Над их семьей, конечно, тоже время от времени собирались тучки, – то кто-то заболеет, то кто-то с кем-то поругается, но болезнь лечили, поругавшихся мирили, и жизнь текла дальше.
В его личные дела не лезли, советовали соблюдать правила безопасности и гигиены – так витиевато обозначалось использование презерватива; учили разумно тратить деньги и время и выбирать девушку головой, а не другим местом.
Чем Леша выбрал Настю – трудно сказать. Но когда он сообщил родителям, что влюбился, мама довольно сухо сказала:
– Не наследи там, где не нужно. – И довольно резко добавила: – Надеюсь, у тебя это несерьезно.
– Мама, – довольно официально произнес Леша, – а я надеюсь, что у меня это серьезно.

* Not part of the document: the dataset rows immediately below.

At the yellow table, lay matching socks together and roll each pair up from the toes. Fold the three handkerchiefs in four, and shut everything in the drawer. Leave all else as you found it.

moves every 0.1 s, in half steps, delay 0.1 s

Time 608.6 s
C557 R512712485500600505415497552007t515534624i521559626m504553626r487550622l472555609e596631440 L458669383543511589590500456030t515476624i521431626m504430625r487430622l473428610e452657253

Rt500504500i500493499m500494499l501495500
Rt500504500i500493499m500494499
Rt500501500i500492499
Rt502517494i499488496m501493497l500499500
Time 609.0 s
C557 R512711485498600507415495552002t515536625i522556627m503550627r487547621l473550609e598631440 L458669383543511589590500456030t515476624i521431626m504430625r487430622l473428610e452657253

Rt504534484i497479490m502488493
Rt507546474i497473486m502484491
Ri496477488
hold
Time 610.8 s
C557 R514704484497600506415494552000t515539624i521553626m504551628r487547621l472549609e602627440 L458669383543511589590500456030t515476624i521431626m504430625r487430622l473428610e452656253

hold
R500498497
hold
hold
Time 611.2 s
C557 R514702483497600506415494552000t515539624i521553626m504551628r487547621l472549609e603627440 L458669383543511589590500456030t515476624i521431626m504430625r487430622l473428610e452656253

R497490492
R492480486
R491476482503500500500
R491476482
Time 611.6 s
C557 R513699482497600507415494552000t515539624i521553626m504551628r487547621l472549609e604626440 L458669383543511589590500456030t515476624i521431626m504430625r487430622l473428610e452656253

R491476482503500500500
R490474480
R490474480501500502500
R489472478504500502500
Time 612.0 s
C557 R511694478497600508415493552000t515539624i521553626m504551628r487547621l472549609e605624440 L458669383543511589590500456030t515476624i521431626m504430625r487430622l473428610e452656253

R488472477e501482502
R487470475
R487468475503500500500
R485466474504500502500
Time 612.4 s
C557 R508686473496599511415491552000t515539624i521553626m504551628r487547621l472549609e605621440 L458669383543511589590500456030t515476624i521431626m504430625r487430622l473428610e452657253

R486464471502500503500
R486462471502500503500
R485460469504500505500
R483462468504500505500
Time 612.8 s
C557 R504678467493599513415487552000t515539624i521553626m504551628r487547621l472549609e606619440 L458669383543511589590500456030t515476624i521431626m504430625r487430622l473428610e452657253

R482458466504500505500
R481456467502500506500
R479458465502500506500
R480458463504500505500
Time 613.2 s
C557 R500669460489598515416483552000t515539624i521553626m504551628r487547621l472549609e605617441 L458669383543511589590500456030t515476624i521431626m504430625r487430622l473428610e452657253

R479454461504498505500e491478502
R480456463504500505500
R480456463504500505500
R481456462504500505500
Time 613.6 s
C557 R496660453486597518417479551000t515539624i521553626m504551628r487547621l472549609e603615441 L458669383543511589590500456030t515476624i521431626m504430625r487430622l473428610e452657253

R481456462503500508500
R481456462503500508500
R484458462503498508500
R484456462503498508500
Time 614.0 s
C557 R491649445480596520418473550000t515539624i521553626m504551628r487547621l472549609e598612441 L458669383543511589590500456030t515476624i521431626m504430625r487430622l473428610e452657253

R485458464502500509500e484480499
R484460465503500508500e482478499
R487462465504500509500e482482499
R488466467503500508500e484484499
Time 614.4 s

Еще в детском саду Леша понял, что не может отнять у девочки игрушку, не может толкнуть. В школе девчонки тыкали ручками в его спину, но он не мог на них сердиться – это же девчонки! Другой дал бы такого тумака, что летели б вверх тормашками, но не он. Это привносило в жизнь некоторые неудобства. В институте он тоже не мог ответить грубостью на девчачью грубость, а парни еще как отвечали! Конечно, к двадцати двум годам он уже пообтерся, немного заматерел – на хамство отвечал, но так, как ответил бы его дед, филолог. И за это прослыл на факультете джентльменом. К моменту знакомства с Настей он имел опыт общения с девушками, но ему еще не доводилось терпеть ухаживания со стороны подруги девушки. А Оксана приставала к нему, причем нагло, прямо на глазах Насти. И как он скажет Насте, что ее лучшая подруга, с которой она с первого класса, проявляет к нему интерес? Скажет, что она звонит ему просто так, поболтать, а потом держит у телефона полчаса? Нет, он не скажет. За плохие новости, знаете ли, раньше голову рубили, и Настя ему точно не поверит. Ведь в кафе она на него смотрела с укором, а не на Оксану. Что же делать? Надо все так и объяснить – хуже, чем сейчас, уже не будет.